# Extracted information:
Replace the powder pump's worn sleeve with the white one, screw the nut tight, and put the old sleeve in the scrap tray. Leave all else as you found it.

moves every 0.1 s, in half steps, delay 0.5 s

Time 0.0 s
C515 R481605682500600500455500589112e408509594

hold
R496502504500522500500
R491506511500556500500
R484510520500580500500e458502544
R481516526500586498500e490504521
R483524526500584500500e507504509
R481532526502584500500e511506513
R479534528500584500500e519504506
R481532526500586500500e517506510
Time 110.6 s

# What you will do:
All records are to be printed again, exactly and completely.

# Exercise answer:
Replace the powder pump's worn sleeve with the white one, screw the nut tight, and put the old sleeve in the scrap tray. Leave all else as you found it.

moves every 0.1 s, in half steps, delay 0.5 s

Time 0.0 s
C515 R481605682500600500455500589112e408509594

hold
R496502504500522500500
R491506511500556500500
R484510520500580500500e458502544
R481516526500586498500e490504521
R483524526500584500500e507504509
R481532526502584500500e511506513
R479534528500584500500e519504506
R481532526500586500500e517506510
Time 110.6 s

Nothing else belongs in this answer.